6 When can a policy be rescinded or canceled? Many D&O policies can be rescinded if the insurer can prove a material misrepresentation in an application. Some policies also may be canceled at the discretion of an insurer upon 30 days' notice. Ideally, a policy should provide that the insurer can cancel only for nonpayment following a grace period, and that coverage of individual insureds cannot be rescinded for any reason. Where rescission or denial of coverage is possible based on misrepresentation or intentional wrong, it should be limited through a severability clause to the individual responsible for the misrepresentation or injury. D&O policies and applications should be reviewed to ensure that cancellation, rescission and exclusion provisions are tailored as narrowly as possible.

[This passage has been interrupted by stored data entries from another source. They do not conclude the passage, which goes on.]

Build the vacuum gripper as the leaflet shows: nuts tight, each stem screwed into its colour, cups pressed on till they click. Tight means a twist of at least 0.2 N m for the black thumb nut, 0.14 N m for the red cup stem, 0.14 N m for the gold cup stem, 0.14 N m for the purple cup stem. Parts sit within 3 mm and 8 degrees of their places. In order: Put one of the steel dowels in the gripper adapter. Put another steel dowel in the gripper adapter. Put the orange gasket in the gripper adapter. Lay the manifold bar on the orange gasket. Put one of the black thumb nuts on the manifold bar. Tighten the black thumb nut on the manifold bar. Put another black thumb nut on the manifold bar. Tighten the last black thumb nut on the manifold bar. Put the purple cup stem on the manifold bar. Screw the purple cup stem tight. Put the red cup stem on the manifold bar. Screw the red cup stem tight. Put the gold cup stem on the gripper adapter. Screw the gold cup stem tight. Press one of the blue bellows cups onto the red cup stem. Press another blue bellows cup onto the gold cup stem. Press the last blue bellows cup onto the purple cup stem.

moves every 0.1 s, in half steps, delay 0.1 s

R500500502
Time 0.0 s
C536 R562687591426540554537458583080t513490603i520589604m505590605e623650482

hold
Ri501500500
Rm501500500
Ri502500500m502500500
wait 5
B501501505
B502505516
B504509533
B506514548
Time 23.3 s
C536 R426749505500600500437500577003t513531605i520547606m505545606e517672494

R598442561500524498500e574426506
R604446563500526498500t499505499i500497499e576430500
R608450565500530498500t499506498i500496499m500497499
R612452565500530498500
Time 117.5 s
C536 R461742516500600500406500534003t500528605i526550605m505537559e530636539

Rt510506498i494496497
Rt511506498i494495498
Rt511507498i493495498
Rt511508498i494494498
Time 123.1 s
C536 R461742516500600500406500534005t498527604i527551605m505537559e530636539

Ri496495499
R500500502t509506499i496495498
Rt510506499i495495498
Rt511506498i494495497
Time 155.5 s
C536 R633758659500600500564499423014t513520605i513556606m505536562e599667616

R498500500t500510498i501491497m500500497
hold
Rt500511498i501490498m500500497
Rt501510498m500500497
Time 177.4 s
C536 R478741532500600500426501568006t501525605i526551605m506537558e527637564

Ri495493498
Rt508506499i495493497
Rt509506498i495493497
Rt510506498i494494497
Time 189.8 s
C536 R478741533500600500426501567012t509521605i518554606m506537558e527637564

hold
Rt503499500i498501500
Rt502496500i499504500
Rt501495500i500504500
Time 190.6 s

7 Are restitution, fines and penalties covered? Another issue arising from increased regulatory scrutiny is the extent of coverage for restitution, punitive or multiple damages, and certain fines and penalties. While insurers may propose policies that exclude such awards, it is common for certain fines and penalties to be covered. Because the insurability of restitution, punitive damages and fines varies by state, some policies require coverage to be governed by the most favorable law with any reasonable connection to the policy.

8 How are settlements handled? Settlements raise three important issues. First, some policies purport to give the insurer the right to settle, but most insureds are concerned about such provisions because settlements can raise strategic and reputational risks. Second, policy exclusions based on fraudulent or intentional injury should be limited to final adjudications in the underlying case so they do not apply when a case is settled. Third, while D&O policies often require the insured and insurer to use good faith in allocating a settlement between covered and noncovered claims, many policies require an allocation based on "the relative legal exposures" of the claims and parties. If possible, this standard should be deleted because it often leads to unfair, pro-insurer results. Counsel should be consulted as to a proper standard or whether the likely controlling law provides a standard so it is unnecessary to include one.

9 What is the order of payment? D&O policies have coverage limits that often include defense costs. Directors and officers should require a priority-of-payment provision so that, in the event of multiple claims on policy proceeds, it is clear that policy limits are available first to officers and directors and only then to the hospital.

D&O policies demand careful review. To ensure coverage that is as robust as possible, boards must require periodic presentations on D&O coverage based on review by experienced professionals.